Genotype Interpretations

What each possible genotype means for this variant:

AA Normal

Full PTPN13 activity with intact Fas-mediated apoptosis regulation

You carry two copies of the reference A allele at rs2230600. Your PTPN13 protein is encoded with isoleucine at position 1522 — the ancestral form that maintains the protein's normal structural configuration and phosphatase activity. Cells regulated by this form of FAP-1 retain normal responsiveness to Fas-mediated apoptosis signals, supporting intact immune surveillance of pre-malignant cells. This is the most common genotype globally, carried by approximately 71% of people, and confers no elevated risk at this locus for the squamous cell carcinoma types studied.

AG Intermediate

One copy of the I1522M variant with modestly altered PTPN13 activity

You carry one copy of the G (Met1522) allele. Heterozygotes have one normal and one altered PTPN13 allele; the functional consequence is likely intermediate between AA and GG, though specific heterozygous effect estimates are not well-established in the published literature for this variant. The primary case-control study focused on the GG homozygous comparison; AG heterozygotes showed a trend toward increased squamous cell carcinoma risk that did not reach statistical significance as an independent group. Approximately 25% of people carry this genotype globally.

GG High Risk

Homozygous I1522M variant associated with elevated squamous cell carcinoma risk

The GG genotype places both PTPN13 alleles in the Met1522 configuration. PTPN13 (FAP-1) regulates apoptosis of abnormal cells through the Fas pathway and regulates immune surveillance through STAT1 phosphorylation. A structurally altered FAP-1 protein may impair normal apoptosis of pre-malignant cells in the upper aerodigestive tract — tissues where squamous cell turnover is high and apoptotic surveillance is critical for preventing accumulation of mutations. The protein is highly expressed in skin and several epithelial tissues, consistent with its role as a gatekeeper in squamous epithelium.
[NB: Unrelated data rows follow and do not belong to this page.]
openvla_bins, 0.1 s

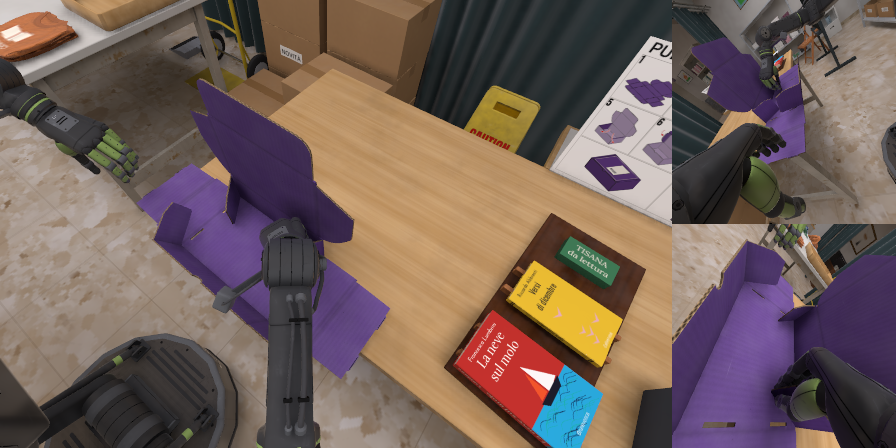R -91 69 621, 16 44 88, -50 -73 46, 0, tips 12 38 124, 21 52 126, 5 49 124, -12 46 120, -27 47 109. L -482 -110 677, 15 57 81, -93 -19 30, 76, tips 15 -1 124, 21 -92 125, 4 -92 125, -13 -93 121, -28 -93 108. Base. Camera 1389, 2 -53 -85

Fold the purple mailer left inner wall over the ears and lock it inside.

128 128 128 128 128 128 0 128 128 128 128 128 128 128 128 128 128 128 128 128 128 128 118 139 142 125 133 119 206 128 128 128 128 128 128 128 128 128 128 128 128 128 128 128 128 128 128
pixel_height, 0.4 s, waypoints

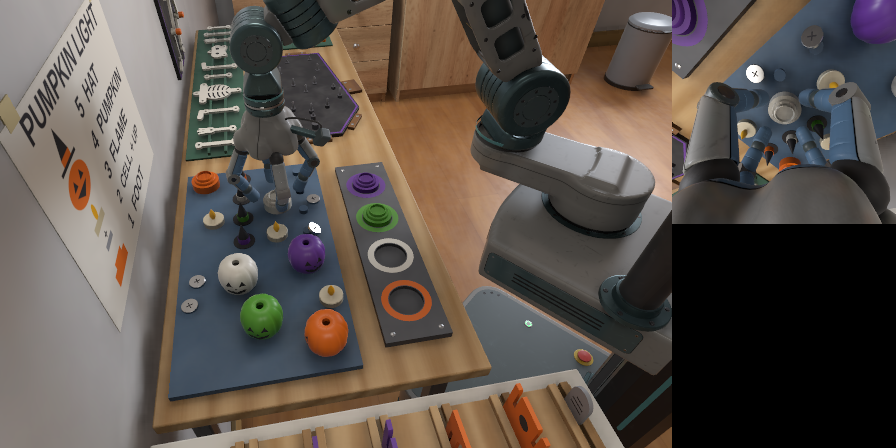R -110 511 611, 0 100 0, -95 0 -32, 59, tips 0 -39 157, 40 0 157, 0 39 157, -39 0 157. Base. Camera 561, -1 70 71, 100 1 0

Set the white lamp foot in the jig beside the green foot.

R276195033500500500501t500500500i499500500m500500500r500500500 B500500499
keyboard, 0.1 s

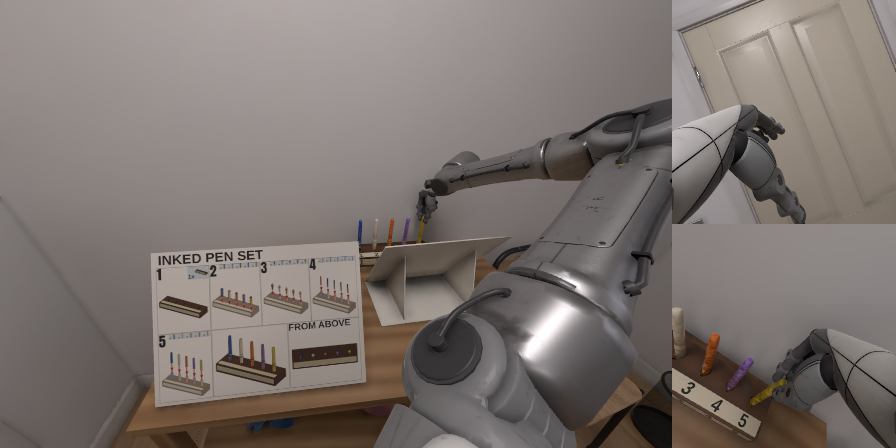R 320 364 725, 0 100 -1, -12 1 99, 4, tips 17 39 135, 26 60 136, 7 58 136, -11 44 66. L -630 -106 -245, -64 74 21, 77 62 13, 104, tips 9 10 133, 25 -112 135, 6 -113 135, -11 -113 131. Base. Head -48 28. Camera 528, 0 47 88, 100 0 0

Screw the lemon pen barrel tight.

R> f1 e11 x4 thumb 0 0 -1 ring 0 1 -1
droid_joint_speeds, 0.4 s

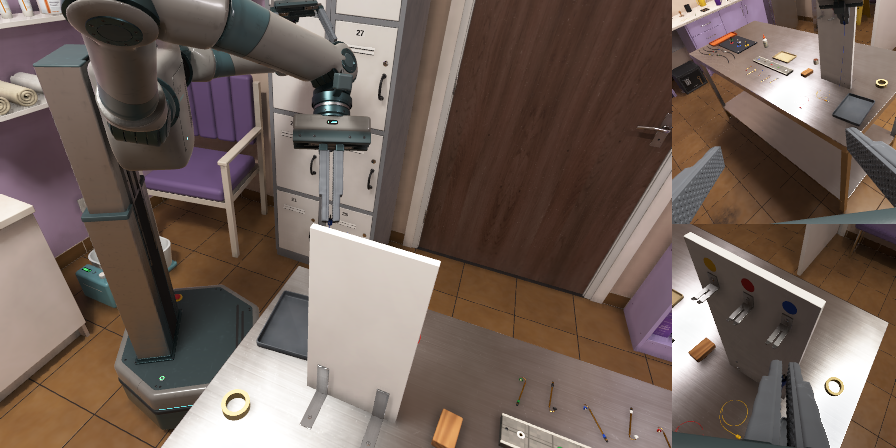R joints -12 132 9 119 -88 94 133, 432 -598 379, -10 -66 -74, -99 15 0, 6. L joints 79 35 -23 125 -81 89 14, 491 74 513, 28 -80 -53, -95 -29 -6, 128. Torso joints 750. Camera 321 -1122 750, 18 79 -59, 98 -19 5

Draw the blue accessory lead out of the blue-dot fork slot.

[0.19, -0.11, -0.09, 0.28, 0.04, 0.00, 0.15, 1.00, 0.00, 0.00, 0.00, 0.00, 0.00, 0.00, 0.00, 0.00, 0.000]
FAP-1 overexpression in head and neck SCC has been shown to activate NF-κB and downregulate Fas at the cell surface — dual mechanisms of apoptosis resistance that may be constitutionally primed in GG individuals. The altered I1522M protein may have subtly different regulatory dynamics, potentially altering phosphatase output in squamous epithelia under stress conditions. The evidence is moderate rather than strong — two case-control studies without large-scale GWAS replication — but the biological plausibility of the mechanism supports clinical attention to squamous cell cancer types in GG carriers.